OTTAWA — A spate of public opinion surveys this autumn has prompted the usual end-of-year parsing of political fortunes and chin-stroking prognostications about a federal election that may still be 10 months in the future.
Stephen Harper’s Conservatives are up. Justin Trudeau’s Liberals are down. Tom Mulcair’s New Democrats are out of it.
In fact, a look at months of results from six different pollsters suggests Trudeau’s Liberals remain imperviously buoyant, Harper’s Tories have seen only marginal gains despite a number of issues breaking their way, and NDP fortunes are stalled, notwithstanding Mulcair’s widely lauded parliamentary performance.
In the past week alone, national polls from recognized opinion surveyors have placed Liberal support as high as 41 per cent (Forum Research) and as low as 32 per cent (EKOS), Conservative support from 33 to 31 per cent and NDP support at 19 (Leger), 20 (Forum) and 17 per cent (EKOS).
Back in September, before an event-packed fall that supposedly moved the public opinion dial, Liberals polled as high as 38 per cent (Abacus and Ipsos Reid), Conservatives were between 30 and 31 per cent and New Democrats between 21 and 23.
ThreeHundredEight.com, which aggregates political polling, says the average of all public polls put Liberal support last week at 36 per cent, Conservatives at 32 and the NDP at 20. In September, those averages were 38-30-22.
“It’s important not to make too much of relatively small movements in the polls,” says Paul Adams, a former parliamentary reporter and pollster who now teaches journalism at Carleton University in Ottawa.
Nonetheless, Adams says by looking across the various polls conducted since the summer, “the race looks significantly tighter than it has.”
It’s always easy to construct a narrative around why that might be, he added — but pundits and pollsters should be careful with such storylines.
The narrative building in Ottawa is that the Conservatives pulled out of a long malaise in October, spurred by Prime Minister Stephen Harper’s tough words for Russia’s Vladimir Putin in Ukraine, his decision to send fighter jets to Iraq and the shocking terror attacks on Canadian soil.
Toss in some positive economic numbers and a suite of family-oriented, voter-friendly tax measures and it becomes clear the prime minister spent much of the fall political season playing the game his way, on familiar home soil.
“Mr.
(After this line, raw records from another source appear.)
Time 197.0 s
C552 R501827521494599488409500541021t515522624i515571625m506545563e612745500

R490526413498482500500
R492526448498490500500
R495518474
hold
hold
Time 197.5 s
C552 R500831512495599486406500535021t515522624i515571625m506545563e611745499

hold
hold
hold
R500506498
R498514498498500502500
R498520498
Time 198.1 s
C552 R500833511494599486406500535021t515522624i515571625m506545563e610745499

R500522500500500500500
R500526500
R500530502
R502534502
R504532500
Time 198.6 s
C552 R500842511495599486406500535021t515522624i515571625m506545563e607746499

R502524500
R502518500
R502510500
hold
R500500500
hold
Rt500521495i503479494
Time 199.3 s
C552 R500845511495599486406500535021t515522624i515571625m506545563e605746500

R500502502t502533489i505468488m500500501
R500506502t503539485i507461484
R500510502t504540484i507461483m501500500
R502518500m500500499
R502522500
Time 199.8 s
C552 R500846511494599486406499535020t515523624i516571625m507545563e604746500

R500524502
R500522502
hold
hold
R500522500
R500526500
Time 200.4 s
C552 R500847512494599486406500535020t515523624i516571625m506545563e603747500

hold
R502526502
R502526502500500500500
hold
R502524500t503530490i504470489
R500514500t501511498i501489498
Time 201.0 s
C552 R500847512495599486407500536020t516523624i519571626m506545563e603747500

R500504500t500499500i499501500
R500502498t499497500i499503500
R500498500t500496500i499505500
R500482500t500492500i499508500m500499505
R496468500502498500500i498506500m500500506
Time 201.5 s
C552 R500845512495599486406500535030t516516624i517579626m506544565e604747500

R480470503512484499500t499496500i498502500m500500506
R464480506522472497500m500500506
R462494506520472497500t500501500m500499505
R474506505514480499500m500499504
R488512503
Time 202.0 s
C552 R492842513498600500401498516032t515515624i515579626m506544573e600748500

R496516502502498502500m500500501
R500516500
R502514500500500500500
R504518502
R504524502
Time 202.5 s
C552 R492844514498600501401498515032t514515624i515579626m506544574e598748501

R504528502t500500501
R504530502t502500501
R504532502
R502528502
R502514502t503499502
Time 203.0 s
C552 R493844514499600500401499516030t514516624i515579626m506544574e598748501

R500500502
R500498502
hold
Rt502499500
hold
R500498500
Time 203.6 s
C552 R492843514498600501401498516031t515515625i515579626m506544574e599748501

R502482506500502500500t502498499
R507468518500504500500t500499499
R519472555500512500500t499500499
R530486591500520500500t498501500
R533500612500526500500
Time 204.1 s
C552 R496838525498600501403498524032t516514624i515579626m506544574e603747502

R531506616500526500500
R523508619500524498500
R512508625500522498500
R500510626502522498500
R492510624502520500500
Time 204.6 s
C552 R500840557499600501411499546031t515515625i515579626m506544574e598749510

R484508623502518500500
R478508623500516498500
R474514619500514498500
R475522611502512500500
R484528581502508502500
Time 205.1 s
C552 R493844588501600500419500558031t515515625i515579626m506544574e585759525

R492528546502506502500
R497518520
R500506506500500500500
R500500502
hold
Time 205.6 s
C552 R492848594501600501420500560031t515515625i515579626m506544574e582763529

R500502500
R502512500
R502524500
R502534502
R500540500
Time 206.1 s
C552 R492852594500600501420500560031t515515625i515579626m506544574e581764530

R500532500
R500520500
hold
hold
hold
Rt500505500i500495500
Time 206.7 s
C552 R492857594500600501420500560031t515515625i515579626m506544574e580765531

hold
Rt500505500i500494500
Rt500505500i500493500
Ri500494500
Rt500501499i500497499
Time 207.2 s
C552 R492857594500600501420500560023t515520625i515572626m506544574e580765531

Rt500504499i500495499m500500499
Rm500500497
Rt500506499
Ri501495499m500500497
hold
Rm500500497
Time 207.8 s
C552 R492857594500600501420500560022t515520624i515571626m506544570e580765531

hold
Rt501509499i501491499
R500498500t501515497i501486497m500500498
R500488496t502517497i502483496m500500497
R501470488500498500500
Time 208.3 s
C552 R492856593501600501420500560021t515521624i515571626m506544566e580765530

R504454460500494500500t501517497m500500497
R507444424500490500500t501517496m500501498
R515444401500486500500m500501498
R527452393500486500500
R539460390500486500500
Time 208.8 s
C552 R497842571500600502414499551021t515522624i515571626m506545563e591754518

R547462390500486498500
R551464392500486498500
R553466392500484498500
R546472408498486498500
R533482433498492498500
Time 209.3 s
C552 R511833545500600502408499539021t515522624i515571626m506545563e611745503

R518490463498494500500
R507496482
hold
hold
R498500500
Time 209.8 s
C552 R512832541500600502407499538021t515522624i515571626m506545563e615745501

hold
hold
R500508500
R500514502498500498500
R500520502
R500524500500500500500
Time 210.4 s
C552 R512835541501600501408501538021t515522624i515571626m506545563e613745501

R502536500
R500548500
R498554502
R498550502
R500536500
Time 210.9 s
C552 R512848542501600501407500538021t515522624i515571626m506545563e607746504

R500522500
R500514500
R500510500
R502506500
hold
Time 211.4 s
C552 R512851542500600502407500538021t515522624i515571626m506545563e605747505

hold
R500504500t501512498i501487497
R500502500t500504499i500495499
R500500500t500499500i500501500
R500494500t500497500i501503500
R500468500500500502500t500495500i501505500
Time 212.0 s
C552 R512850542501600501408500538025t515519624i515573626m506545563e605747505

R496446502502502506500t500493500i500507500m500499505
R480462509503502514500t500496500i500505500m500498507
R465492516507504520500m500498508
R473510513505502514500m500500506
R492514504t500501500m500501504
Harper has his mojo back,” National Post columnist John Ivison wrote on Dec. 3.
The corollary is that Trudeau’s Liberals finally started to come down off their extended sugar high, a result of the contrast between Harper’s international statesmanship and Trudeau’s inability to articulate a clear argument on military involvement in the Middle East.
Both the Liberals and the NDP, meanwhile, were sideswiped by bombshell allegations of serious personal misconduct from two NDP members that led to the suspension of Liberal MPs Massimo Pacetti and Scott Andrews.
The narrative offers a neat story that fits many observable realities and biases alike, but finding corroboration in the polling results is elusive.
“The poll information that we have in the public domain does not speak to that level of granularity,” said Adams.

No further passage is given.